Not everything is rosy. The city council, of which Grizzle is a member, just had to lay off 10 city workers because a previous administration had worked the city into a budget hole, and drastic measures were required to dig out of it. A new city administrator has been hired and started work, and the fiscal emergency is not likely to recur.

Meanwhile, this town of about 16,000 looks pretty good in the pale sunlight of an April Tuesday. There’s plenty of traffic on Main Street (Highway 20). Most of the storefronts seem to be filled, even if many are second-hand shops. The sales lot of a former auto dealership (I bought a truck there once) has sprouted a coffee joint even though the car store is still vacant and for sale.

On the campus of Lebanon’s growing medical school, the buildings including the student apartments look new and bright. The campus along with the new fitness center of Samaritan Health Services, and the hospital across the street, are tangible signs of the town’s effort to make itself a focus of medical education in western Oregon.

Lebanon's Justice Center. (The blue ribbons signify the need to be aware of and combat child abuse.)

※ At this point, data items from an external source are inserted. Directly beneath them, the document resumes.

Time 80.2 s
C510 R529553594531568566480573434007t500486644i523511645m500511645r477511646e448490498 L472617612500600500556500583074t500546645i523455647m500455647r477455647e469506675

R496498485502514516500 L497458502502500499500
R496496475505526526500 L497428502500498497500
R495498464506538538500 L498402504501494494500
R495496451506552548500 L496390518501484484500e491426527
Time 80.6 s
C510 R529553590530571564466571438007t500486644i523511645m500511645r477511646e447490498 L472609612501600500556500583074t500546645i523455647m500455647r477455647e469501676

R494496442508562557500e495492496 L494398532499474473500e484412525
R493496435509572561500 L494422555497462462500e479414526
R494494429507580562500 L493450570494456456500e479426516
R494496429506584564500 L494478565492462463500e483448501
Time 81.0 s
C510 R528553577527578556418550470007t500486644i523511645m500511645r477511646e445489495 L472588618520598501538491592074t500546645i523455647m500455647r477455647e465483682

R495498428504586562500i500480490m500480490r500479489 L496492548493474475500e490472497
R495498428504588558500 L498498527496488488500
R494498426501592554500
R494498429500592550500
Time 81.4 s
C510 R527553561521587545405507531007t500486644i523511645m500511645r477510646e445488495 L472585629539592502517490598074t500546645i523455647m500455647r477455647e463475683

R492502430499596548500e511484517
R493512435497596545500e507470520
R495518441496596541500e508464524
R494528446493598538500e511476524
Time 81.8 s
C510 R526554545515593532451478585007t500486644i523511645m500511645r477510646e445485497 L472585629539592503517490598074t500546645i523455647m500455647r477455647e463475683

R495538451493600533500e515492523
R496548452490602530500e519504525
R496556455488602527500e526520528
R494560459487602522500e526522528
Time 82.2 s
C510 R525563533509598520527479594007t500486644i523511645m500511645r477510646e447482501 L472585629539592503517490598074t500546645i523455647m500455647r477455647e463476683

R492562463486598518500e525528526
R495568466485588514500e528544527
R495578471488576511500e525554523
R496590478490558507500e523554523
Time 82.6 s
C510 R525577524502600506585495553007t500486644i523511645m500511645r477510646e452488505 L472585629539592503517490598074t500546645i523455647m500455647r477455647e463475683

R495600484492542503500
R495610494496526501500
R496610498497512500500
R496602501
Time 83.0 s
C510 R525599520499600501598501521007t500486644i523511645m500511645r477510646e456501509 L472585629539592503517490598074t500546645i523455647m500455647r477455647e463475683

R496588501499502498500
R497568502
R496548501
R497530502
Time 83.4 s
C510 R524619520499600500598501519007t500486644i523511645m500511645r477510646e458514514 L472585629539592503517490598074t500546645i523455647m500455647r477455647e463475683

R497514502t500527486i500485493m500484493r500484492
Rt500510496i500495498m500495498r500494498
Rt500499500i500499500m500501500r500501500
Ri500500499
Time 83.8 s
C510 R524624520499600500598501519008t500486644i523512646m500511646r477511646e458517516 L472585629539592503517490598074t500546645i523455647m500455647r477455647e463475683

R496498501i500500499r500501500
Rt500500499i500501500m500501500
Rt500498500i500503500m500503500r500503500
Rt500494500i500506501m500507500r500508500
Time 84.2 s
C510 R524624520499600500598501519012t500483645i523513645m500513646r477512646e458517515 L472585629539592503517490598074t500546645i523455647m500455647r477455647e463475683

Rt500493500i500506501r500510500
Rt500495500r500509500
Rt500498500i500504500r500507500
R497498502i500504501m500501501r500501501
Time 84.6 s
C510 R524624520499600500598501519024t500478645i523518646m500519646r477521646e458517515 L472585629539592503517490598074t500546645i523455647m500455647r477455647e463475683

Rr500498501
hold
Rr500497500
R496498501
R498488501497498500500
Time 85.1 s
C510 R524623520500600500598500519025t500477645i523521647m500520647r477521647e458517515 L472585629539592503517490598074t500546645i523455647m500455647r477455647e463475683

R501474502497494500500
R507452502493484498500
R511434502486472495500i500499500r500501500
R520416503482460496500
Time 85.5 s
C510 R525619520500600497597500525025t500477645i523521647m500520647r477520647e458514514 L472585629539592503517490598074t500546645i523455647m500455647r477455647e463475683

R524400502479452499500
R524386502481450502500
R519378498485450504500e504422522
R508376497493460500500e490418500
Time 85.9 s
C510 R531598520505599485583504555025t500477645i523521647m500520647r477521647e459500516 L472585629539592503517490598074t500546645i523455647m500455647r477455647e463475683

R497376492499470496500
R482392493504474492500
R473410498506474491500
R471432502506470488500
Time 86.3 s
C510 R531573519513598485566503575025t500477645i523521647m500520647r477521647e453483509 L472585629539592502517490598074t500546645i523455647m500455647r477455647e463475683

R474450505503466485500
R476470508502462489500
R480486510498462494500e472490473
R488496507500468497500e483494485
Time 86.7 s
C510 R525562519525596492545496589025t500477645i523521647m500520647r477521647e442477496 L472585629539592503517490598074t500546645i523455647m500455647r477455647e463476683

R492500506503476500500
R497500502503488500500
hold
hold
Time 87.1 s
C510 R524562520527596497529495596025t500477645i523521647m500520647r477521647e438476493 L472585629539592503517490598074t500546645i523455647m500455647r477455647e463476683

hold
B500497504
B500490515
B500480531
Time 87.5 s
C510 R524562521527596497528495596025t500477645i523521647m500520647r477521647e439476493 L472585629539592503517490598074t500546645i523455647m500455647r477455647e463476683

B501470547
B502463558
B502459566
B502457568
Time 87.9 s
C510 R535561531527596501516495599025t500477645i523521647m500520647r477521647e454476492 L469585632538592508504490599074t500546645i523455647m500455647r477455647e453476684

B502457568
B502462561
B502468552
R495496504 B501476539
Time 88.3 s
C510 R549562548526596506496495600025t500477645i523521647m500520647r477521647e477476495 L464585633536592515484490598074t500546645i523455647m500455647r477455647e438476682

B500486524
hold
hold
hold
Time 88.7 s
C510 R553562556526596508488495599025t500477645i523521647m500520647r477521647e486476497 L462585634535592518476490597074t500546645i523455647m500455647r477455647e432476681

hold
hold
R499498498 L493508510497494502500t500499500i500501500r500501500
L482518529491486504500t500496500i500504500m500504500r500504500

Lebanon’s Justice Center. (The blue ribbons signify the need to be aware of and combat child abuse.)

Lebanon used an aggressive urban renewal program to pull itself out of the doldrums in which it languished when its history as a mill town came to a grinding halt in the period after the 1980s. It used the program to build streets and extend utilities to vacant lands, areas now occupied by the medical school and Lowe’s huge distribution center and other industries.

The city also managed, within the past few years, to build a brand new public library and a justice center, which houses the police department and the city court, as well as a little jail. Looking at those handsome buildings now, you get the feeling you’re in a town that works. (hh)





One response to “Lebanon, a town that works”

  1. Craig Ziegenhagel says:

    Yet Linn County’s unemployment rate is 8.4%, I suspect Lebannon’s is similar. The handsome buildings cost taxpayers a lot of money….money they may not feel they can let go from their own budgets.